Electron Transport Mechanism

1. H atoms. A hydrogen atom consists of one proton and one electron. Protons are soluble in the water of the cell, but electrons are not. According to the chemiosmotic hypothesis hydrogen carriers alternate with electron carriers. When an electron carrier interacts with a hydrogen atom, it accepts only the electron. The proton is released into the aqueous solution of the cell.

2. NAD+. Hydrogen atoms liberated in the dehydrogenation reactions of aerobic glycolysis, oxidation of pyruvic acid and the krebs cycle are accepted by nicotinamide adenine dinucleotide (NAD+) (except in one dehydrogenation reaction, succinate to fumarate). The NAD+ molecule normally carries a positive electric charge, and hence the plus sign. Each molecule of NAD+ accepts two electrons and one proton and is reduced to NADH.

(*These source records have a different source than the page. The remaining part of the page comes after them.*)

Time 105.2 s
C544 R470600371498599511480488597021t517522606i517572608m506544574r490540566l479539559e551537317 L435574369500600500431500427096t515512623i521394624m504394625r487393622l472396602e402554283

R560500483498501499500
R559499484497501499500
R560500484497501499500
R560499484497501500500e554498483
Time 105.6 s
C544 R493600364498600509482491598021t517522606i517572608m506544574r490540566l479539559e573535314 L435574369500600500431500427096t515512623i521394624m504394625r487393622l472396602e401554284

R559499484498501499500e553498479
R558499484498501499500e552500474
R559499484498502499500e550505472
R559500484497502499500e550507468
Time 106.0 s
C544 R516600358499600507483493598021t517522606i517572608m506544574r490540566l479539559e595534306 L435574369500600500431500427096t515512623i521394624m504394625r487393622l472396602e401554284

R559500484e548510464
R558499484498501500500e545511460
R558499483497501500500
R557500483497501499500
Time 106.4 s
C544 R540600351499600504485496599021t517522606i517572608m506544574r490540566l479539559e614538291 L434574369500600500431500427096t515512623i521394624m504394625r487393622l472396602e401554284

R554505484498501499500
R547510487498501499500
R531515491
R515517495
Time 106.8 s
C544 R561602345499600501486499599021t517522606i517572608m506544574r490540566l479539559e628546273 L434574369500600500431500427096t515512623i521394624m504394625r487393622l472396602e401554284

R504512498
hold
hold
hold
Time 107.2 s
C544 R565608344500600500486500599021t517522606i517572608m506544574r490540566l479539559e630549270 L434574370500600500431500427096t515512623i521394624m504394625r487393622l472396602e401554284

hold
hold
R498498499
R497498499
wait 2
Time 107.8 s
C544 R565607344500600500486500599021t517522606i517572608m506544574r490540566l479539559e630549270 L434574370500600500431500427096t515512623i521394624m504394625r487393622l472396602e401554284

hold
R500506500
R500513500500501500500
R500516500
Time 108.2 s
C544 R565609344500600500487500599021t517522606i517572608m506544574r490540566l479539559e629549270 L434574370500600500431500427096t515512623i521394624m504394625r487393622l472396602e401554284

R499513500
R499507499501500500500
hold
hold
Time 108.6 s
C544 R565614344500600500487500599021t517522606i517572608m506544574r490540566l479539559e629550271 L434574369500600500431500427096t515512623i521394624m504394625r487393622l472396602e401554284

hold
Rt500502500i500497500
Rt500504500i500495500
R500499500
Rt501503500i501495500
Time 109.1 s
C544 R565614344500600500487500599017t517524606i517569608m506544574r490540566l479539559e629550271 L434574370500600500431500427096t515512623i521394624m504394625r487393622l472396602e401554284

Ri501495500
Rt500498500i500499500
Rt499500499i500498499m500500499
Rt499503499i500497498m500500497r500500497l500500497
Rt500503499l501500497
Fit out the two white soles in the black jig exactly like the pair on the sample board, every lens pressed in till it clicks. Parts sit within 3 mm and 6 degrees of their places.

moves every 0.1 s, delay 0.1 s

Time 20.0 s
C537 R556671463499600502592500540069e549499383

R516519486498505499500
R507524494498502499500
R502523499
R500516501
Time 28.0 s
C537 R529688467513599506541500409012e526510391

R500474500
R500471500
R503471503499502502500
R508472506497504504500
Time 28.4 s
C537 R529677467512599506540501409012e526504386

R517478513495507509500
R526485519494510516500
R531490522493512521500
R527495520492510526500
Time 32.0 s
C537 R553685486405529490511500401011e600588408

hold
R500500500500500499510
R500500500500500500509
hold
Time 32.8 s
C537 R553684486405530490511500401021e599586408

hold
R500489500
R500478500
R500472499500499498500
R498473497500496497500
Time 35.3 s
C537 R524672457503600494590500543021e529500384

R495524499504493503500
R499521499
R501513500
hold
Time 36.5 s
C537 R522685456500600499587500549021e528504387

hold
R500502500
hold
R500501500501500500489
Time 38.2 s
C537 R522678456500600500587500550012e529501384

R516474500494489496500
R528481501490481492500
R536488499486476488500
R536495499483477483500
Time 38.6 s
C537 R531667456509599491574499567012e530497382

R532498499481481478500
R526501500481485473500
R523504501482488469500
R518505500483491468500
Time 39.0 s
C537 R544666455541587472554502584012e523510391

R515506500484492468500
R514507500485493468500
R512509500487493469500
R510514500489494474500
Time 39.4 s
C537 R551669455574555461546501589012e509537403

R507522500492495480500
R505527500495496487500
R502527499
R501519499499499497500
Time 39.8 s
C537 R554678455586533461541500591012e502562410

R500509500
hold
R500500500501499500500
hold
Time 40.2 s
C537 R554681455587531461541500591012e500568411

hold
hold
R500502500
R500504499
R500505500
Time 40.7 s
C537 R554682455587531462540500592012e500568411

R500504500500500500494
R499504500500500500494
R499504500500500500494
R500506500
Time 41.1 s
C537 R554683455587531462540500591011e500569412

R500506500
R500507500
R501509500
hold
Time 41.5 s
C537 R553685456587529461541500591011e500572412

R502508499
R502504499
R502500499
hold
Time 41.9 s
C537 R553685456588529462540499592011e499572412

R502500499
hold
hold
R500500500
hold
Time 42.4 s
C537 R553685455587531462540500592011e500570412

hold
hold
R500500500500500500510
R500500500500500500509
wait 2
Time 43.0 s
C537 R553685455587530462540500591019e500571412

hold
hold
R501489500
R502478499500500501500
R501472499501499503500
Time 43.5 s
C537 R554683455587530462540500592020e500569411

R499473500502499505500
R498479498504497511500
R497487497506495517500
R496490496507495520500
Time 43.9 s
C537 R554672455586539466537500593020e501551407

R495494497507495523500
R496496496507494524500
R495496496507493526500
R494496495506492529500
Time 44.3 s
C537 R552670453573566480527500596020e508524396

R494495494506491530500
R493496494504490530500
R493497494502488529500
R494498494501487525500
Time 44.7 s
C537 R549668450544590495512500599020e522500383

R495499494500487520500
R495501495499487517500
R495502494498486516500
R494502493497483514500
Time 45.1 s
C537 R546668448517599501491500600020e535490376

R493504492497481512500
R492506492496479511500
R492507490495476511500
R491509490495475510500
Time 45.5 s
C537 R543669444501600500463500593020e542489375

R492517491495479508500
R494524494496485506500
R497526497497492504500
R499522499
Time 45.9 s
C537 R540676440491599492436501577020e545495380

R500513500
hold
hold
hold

3. FMN. NADH donates two electrons and a proton to flavin mononucleotide (FMN), and is oxidized back to NAD+. FMN accepts the two electrons and the proton from NADH, and another proton from the internal medium, and is reduced to FMNH2 .

4. Fe-S. FMNH2 now given up two protons and two electrons and is oxidized to FMN. The two electrons are acquired by the iron-sulphur (Fe-S) proteins, which however, cannot accept the protons. The two protons are transported outside the mitochondrion.

5. The quinone cycle. The iron-sulphur proteins donate the pair of electrons to ubiquinone (UQ), also called coenzyme Q (CoQ, Q). Ubiquinone can exist in three possible states of oxidation, quinone, semiquinone and hydroquinone.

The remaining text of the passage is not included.